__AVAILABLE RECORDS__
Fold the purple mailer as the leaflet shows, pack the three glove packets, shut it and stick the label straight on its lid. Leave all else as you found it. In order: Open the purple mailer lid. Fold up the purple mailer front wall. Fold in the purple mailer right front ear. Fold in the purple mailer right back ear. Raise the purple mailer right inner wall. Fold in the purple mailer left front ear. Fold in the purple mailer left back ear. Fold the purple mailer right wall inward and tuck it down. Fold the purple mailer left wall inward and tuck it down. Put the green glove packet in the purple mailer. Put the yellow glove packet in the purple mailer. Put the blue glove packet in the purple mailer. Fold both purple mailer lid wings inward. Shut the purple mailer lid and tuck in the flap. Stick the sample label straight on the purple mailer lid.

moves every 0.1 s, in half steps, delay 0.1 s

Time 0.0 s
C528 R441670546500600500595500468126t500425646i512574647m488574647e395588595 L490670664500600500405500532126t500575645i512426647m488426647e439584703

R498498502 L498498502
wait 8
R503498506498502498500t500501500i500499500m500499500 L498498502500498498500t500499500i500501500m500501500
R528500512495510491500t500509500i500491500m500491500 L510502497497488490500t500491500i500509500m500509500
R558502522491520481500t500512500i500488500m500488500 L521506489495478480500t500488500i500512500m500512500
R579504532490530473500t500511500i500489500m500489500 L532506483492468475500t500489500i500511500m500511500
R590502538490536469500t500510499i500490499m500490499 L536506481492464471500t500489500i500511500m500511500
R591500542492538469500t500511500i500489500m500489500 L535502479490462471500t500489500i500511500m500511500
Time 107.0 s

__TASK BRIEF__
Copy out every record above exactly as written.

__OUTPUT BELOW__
Fold the purple mailer as the leaflet shows, pack the three glove packets, shut it and stick the label straight on its lid. Leave all else as you found it. In order: Open the purple mailer lid. Fold up the purple mailer front wall. Fold in the purple mailer right front ear. Fold in the purple mailer right back ear. Raise the purple mailer right inner wall. Fold in the purple mailer left front ear. Fold in the purple mailer left back ear. Fold the purple mailer right wall inward and tuck it down. Fold the purple mailer left wall inward and tuck it down. Put the green glove packet in the purple mailer. Put the yellow glove packet in the purple mailer. Put the blue glove packet in the purple mailer. Fold both purple mailer lid wings inward. Shut the purple mailer lid and tuck in the flap. Stick the sample label straight on the purple mailer lid.

moves every 0.1 s, in half steps, delay 0.1 s

Time 0.0 s
C528 R441670546500600500595500468126t500425646i512574647m488574647e395588595 L490670664500600500405500532126t500575645i512426647m488426647e439584703

R498498502 L498498502
wait 8
R503498506498502498500t500501500i500499500m500499500 L498498502500498498500t500499500i500501500m500501500
R528500512495510491500t500509500i500491500m500491500 L510502497497488490500t500491500i500509500m500509500
R558502522491520481500t500512500i500488500m500488500 L521506489495478480500t500488500i500512500m500512500
R579504532490530473500t500511500i500489500m500489500 L532506483492468475500t500489500i500511500m500511500
R590502538490536469500t500510499i500490499m500490499 L536506481492464471500t500489500i500511500m500511500
R591500542492538469500t500511500i500489500m500489500 L535502479490462471500t500489500i500511500m500511500
Time 107.0 s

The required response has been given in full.